Thus spake my grandson. I don’t remember what he was talking about anymore, but that phrase has stuck with me. Sometimes, kids get it “righter” than we do. They seem to know that life is not about getting the one right answer and then being done with a problem forever.

The memory of that conversation came back when I read Jason Fried’s blog post about Jeff Bezos. Here’s what Jason said about Amazon’s founder:

“He’s observed that the smartest people are constantly revising their understanding, reconsidering a problem that they thought they’d already solved. They’re open to new points of view, new information, new ideas, contradictions, and challenges to their own way of thinking.”

It’s Tempting to Take It Easy

Once you figure something out, or learn a skill, it’s tempting to think that you’re done learning. But that’s folly. Life and circumstances change, and you probably want to be a better version of you a year from now. That pulls you toward new and better ways to do things.

But if that was the whole story, we would all be getting better all the time. We know that’s not true. In fact, I bet you know at least one person who hasn’t had 20 years’ experience at their job, but one year’s experience repeated 20 times. Why don’t they, and why don’t we, keep working to get better?

The Truth About Constantly Getting Better

The reason that so many of us don’t keep getting better is that it’s easier not to. It’s easier to do it the way we’ve always done it, the way that’s comfortable, the way we know well. One truth about human nature is that most people, most of the simply easier to go downhill than uphill.

Fear plays a part, too. We worry about whether the change we’re considering will work the way we want, or maybe even make things worse. We don’t want to fail, especially if others can see us. And that’s true even though we know that you can’t get better without failing and without being uncomfortable.

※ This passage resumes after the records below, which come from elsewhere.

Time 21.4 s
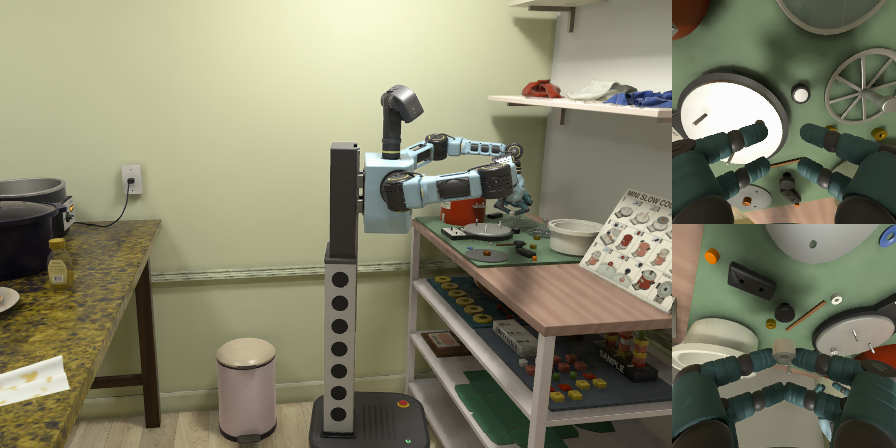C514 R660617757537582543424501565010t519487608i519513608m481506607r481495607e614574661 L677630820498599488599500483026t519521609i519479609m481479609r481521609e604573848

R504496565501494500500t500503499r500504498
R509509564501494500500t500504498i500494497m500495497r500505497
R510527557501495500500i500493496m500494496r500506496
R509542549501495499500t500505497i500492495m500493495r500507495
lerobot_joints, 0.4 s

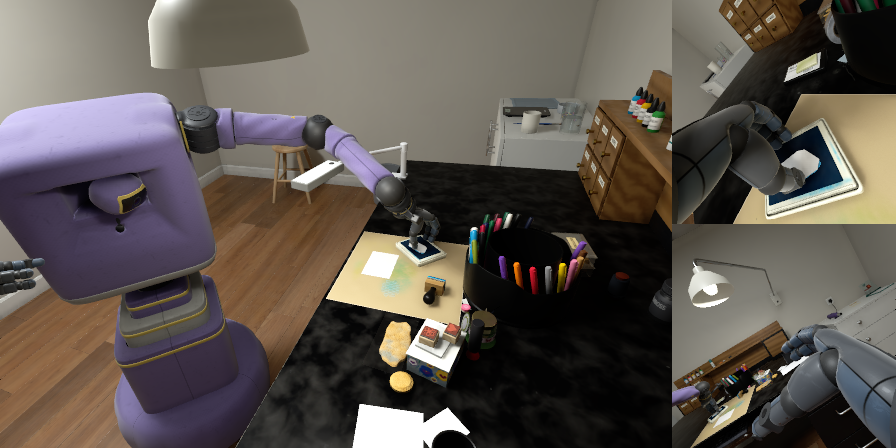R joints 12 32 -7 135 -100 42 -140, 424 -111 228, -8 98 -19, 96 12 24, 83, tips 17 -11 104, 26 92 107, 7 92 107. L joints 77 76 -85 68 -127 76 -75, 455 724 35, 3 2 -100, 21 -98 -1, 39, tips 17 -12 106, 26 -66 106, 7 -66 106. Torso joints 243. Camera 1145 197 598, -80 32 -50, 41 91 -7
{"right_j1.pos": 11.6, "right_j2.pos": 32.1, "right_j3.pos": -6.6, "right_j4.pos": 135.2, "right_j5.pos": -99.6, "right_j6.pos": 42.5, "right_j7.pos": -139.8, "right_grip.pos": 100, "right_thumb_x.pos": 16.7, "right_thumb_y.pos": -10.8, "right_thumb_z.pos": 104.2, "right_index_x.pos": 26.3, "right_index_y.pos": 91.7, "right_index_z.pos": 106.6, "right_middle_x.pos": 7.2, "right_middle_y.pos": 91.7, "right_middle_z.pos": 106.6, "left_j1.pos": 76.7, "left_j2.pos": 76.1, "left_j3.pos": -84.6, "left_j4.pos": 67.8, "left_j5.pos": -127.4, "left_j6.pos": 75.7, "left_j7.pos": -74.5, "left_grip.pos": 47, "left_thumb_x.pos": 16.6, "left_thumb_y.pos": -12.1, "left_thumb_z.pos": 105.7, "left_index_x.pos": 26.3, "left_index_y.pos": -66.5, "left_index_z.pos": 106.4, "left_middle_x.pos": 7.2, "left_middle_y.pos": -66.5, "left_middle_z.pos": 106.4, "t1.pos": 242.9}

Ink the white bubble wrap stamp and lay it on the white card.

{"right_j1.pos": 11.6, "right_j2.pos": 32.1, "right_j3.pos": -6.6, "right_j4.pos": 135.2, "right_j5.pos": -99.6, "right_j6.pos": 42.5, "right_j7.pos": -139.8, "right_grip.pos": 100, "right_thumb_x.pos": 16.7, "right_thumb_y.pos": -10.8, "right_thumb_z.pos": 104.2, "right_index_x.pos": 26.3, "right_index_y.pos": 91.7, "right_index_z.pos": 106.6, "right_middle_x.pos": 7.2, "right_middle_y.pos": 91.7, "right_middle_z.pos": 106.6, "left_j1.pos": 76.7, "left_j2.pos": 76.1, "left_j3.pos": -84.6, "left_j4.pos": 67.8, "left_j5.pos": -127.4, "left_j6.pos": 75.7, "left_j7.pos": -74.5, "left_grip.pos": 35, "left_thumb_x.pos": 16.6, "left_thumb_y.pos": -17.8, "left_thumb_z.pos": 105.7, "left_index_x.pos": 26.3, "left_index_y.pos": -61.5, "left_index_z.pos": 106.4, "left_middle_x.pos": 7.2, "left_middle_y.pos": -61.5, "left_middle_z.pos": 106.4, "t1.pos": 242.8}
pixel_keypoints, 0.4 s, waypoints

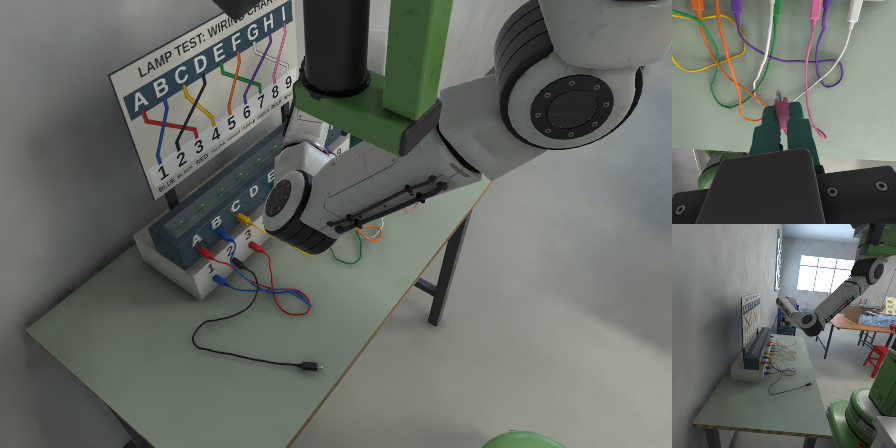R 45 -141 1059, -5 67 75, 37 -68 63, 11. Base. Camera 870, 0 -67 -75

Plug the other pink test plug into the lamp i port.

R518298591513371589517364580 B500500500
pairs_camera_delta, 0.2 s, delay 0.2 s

Embrace Mistakes as The Price of Progress

The very first thing to understand if you want to keep getting better is that when you try new things, you will get them wrong more often than not. That gives you two choices. You can avoid trying things to avoid getting things wrong and, perhaps (gasp!) getting caught at it. If you choose that way, you’ll be safe, but you’ll never get any better.

The other possibility is to realize that, as Charles Handy has said, “Getting it wrong is often part of getting it right.” If you try new things, if you try to do better, you will get things wrong. That’s okay. Here’s a little secret that may encourage you to try more things. If you wait until midlife to fail, that failure will devastate you. But if you decide, right this minute, that you will try things even though you know you won’t get them all right, your ability to deal with failure will grow.

Here’s a better phrasing of that advice from William E. Swing, retired Episcopal bishop of California. He gave it to Stanford University graduates of the class of 2007.

“Fail early and get it all over with. If you learn to deal with failure, you can raise teenagers. You can abide in intimate relationships. And you can have a worthwhile career. You learn to breathe again when you embrace failure as a part of life, not as the determining moment of life.”

I trained new supervisors for many years. Some never learned to do their new job well. Most mastered the basics and became good supervisors. A few kept learning and growing.

That’s what the great supervisors I studied did. They kept trying new things. They kept and modified the ones that worked. And they kept getting better. We remember them as the great supervisors they became.

We don’t remember all the failures along the way. We don’t remember all the things they tried that didn’t work. We just know that by the end of their careers, they were much better supervisors than they were at the beginning and much better than most of their peers.

Bottom Line

My dad used to say that, “Life is the art of new and better mistakes.” Adopt that as your motto. Work to identify things you can do better. Experiment with ways you can be more effective. Hang on to the good stuff and make it better. Ditch the stuff that doesn’t work. Follow the advice of Bishop Swing: “Embrace failure as a part of life, not as the determining moment of life.”